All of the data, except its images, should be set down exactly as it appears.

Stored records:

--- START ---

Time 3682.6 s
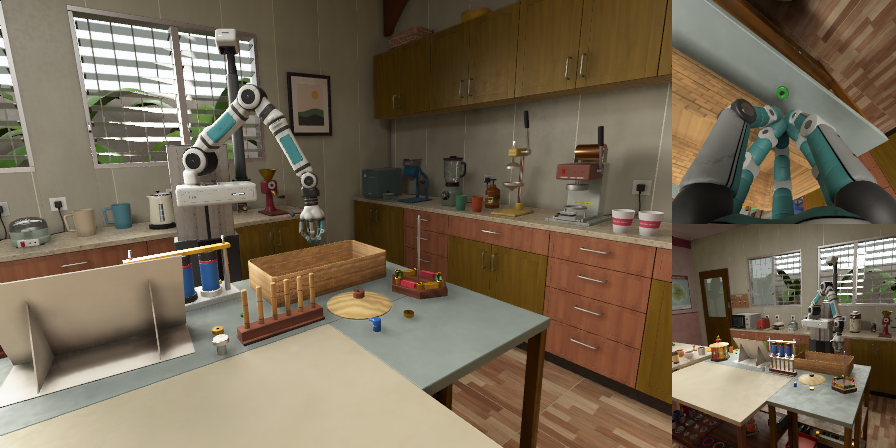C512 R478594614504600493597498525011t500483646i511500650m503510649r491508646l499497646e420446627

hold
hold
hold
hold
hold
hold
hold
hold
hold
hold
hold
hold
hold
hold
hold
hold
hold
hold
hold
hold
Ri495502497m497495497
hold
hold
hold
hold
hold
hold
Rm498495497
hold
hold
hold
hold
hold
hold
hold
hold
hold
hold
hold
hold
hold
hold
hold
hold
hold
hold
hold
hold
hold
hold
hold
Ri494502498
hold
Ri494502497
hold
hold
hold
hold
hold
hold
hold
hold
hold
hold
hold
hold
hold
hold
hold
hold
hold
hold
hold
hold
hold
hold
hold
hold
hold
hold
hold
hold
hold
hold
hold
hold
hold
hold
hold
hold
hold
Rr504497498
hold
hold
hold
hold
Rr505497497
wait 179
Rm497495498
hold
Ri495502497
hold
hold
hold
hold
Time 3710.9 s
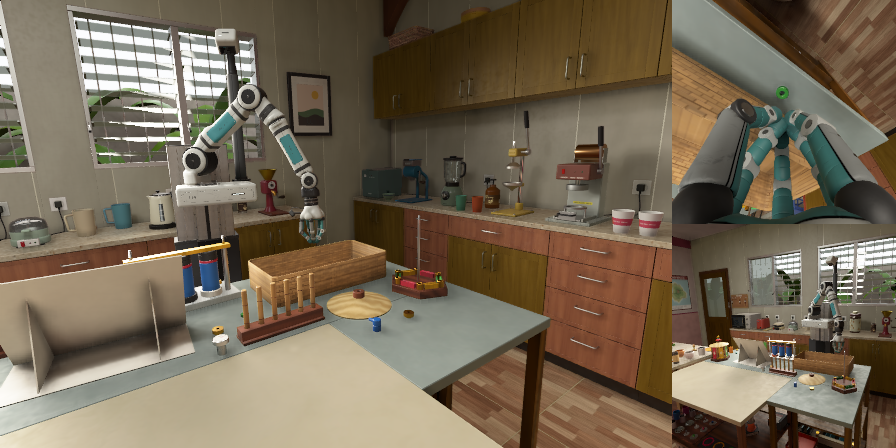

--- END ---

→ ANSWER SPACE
Time 3682.6 s
C512 R478594614504600493597498525011t500483646i511500650m503510649r491508646l499497646e420446627

hold
hold
hold
hold
hold
hold
hold
hold
hold
hold
hold
hold
hold
hold
hold
hold
hold
hold
hold
hold
Ri495502497m497495497
hold
hold
hold
hold
hold
hold
Rm498495497
hold
hold
hold
hold
hold
hold
hold
hold
hold
hold
hold
hold
hold
hold
hold
hold
hold
hold
hold
hold
hold
hold
hold
Ri494502498
hold
Ri494502497
hold
hold
hold
hold
hold
hold
hold
hold
hold
hold
hold
hold
hold
hold
hold
hold
hold
hold
hold
hold
hold
hold
hold
hold
hold
hold
hold
hold
hold
hold
hold
hold
hold
hold
hold
hold
hold
Rr504497498
hold
hold
hold
hold
Rr505497497
wait 179
Rm497495498
hold
Ri495502497
hold
hold
hold
hold
Time 3710.9 s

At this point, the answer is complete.